A promise from the editor in chief

Last week was the first Owl of the 2024 fall semester at Doane. The first Owl is always a hard one to do. There’s new staff and rust to shake off for writing, photography and graphics works. That first Owl Night, as they’re affectionately called, is usually a doozy. That first Owl Night I stayed up till 1 a.m., knee-deep in Adobe In-Design trying to get everything as right as I could; after all, it was my first Owl as the new editor in chief.

I still feel a little weird seeing that title, editor in chief. It almost seems like it is above my station. In high school my newspaper teacher wanted me to be editor in chief, but I declined the position because I felt like I didn’t have the maturity for it. I felt like I lacked the poise to be in that kind of position, overseeing an entire paper.

I felt the same way here at the Owl. Every time I moved up the ladder from staff writer to media editor to sports editor, I wondered if I was just lucking out because there wasn’t anyone to take the position. Don’t get me wrong, I write well, but I have a tendency to be slow with organizing interviews and can miss entire stories just from sheer forgetfulness. My teachers have said in the past I’m a boom-or-bust student. I might be the same as a journalist.

Courtesy photo | Jordan Bocock
Owl staff sitting on the inflatable chair during Club Craze.

But when Kylie Hughes graduated and said I would be the next editor in chief I almost lost my cool.

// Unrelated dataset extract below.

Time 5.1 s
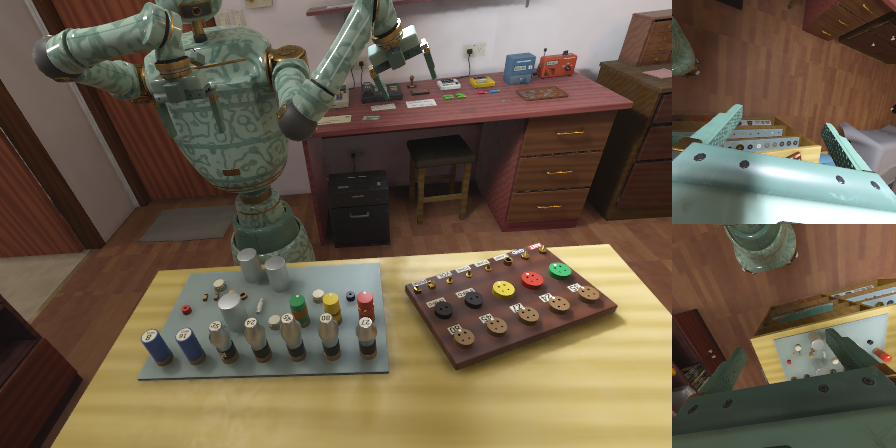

I thought this was it. Finally, I’d be in a position where everyone would see that I was a fraud and not fit to run a paper. Then the first paper came out and I got so much support, feedback and general positivity that I teared up after certain days.

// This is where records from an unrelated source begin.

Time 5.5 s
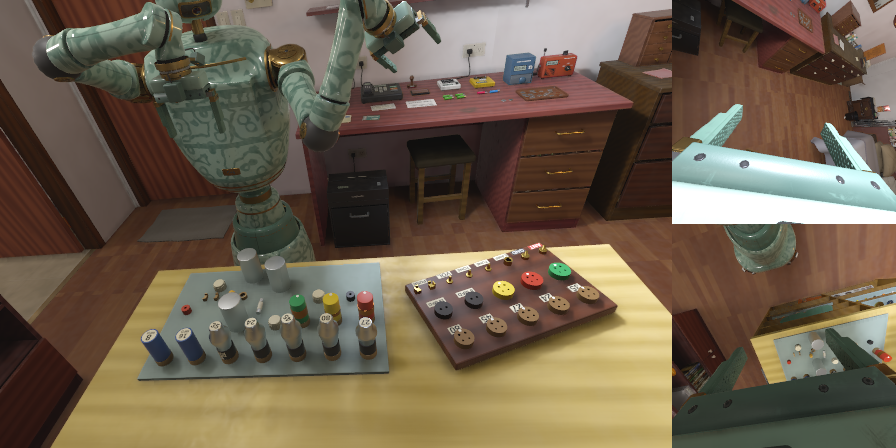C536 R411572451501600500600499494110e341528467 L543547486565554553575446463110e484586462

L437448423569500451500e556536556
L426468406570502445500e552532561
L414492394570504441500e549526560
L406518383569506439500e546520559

I guess I’m writing all of this to say I promise you I will give you my best for the Doane Owl because it means as much to me as it does to you, the reader. I’m surrounded by amazing staff, and we are poised to add a new crop of writers, photographers and graphic designers who share that same passion for journalism. Hopefully, you see some of them next week. But if you give me a little bit of grace and understanding and let me find my footing these first couple of issues, I think the Owl staff and I can make the Owl into something really special this year.

So thank you, to the people who believe in us, who believe in me and for supporting the oldest college newspaper in Nebraska. We aren’t going away any time soon.